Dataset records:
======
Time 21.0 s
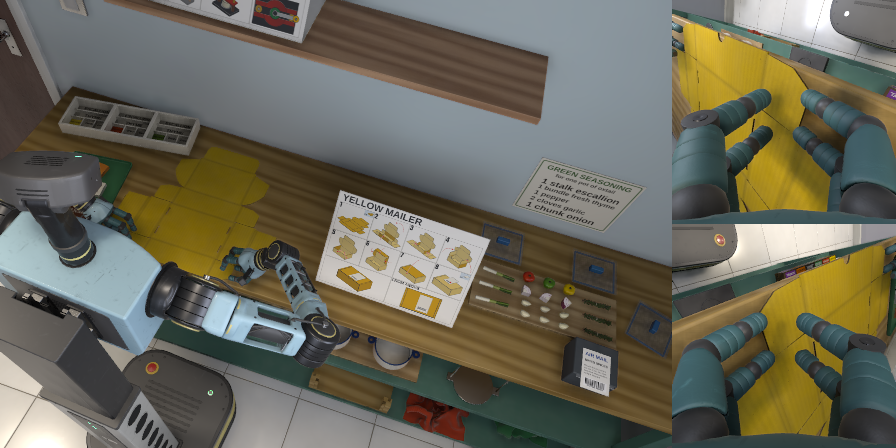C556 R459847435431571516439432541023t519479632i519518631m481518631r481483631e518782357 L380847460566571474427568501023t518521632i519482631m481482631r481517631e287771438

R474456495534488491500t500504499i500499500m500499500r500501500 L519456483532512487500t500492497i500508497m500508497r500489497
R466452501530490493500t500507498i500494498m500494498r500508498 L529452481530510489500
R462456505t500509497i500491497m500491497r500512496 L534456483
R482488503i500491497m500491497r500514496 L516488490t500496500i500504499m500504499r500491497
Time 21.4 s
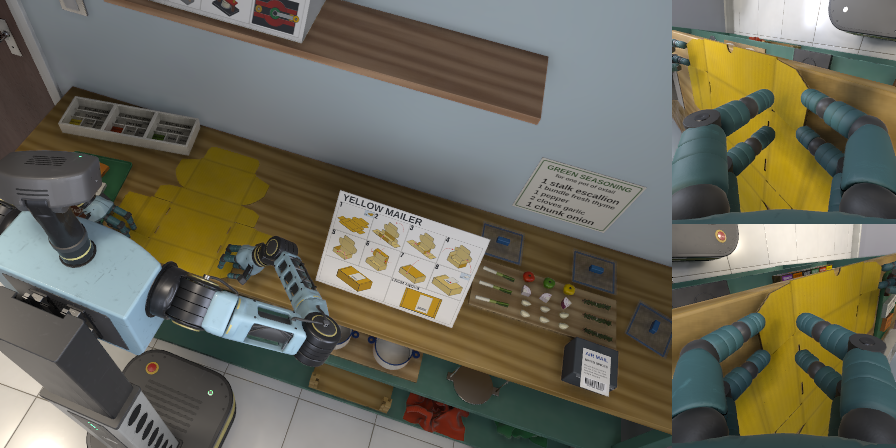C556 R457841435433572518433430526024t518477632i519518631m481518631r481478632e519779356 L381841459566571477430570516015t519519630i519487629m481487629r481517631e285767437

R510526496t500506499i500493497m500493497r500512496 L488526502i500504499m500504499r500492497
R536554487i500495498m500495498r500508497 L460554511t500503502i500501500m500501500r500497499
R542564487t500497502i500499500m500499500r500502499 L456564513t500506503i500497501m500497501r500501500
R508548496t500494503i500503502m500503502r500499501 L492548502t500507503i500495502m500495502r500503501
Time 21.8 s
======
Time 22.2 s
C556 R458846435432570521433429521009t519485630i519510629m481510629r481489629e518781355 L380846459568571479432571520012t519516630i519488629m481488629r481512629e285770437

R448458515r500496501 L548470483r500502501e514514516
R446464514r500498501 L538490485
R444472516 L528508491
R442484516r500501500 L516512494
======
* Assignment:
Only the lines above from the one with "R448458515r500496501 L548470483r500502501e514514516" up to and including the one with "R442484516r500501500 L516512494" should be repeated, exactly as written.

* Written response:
R448458515r500496501 L548470483r500502501e514514516
R446464514r500498501 L538490485
R444472516 L528508491
R442484516r500501500 L516512494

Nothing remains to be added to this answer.